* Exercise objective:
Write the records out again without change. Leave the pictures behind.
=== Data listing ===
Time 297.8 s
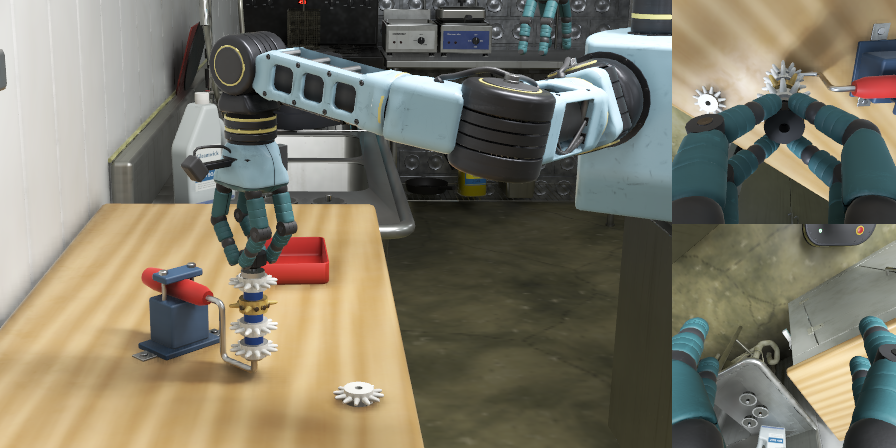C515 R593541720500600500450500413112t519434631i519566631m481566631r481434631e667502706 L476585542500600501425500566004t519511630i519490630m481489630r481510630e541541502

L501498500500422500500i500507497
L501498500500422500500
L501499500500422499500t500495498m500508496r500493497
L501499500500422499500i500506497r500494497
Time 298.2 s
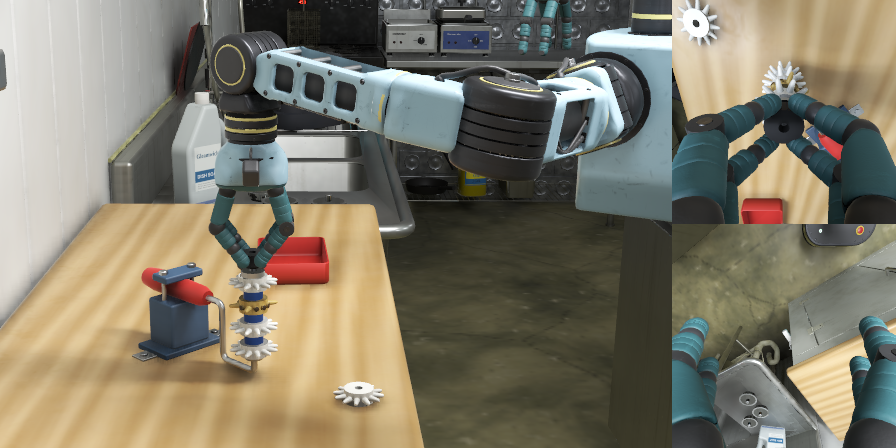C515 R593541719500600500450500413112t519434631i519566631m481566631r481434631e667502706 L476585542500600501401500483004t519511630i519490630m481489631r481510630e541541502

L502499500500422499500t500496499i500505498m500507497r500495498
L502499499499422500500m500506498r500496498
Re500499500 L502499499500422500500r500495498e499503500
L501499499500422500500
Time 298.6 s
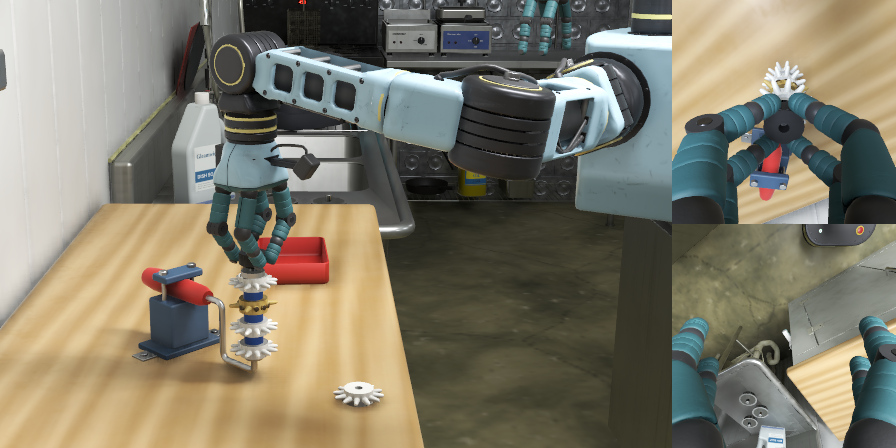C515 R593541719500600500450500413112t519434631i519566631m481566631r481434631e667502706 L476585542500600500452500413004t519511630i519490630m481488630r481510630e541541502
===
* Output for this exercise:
Time 297.8 s
C515 R593541720500600500450500413112t519434631i519566631m481566631r481434631e667502706 L476585542500600501425500566004t519511630i519490630m481489630r481510630e541541502

L501498500500422500500i500507497
L501498500500422500500
L501499500500422499500t500495498m500508496r500493497
L501499500500422499500i500506497r500494497
Time 298.2 s
C515 R593541719500600500450500413112t519434631i519566631m481566631r481434631e667502706 L476585542500600501401500483004t519511630i519490630m481489631r481510630e541541502

L502499500500422499500t500496499i500505498m500507497r500495498
L502499499499422500500m500506498r500496498
Re500499500 L502499499500422500500r500495498e499503500
L501499499500422500500
Time 298.6 s
C515 R593541719500600500450500413112t519434631i519566631m481566631r481434631e667502706 L476585542500600500452500413004t519511630i519490630m481488630r481510630e541541502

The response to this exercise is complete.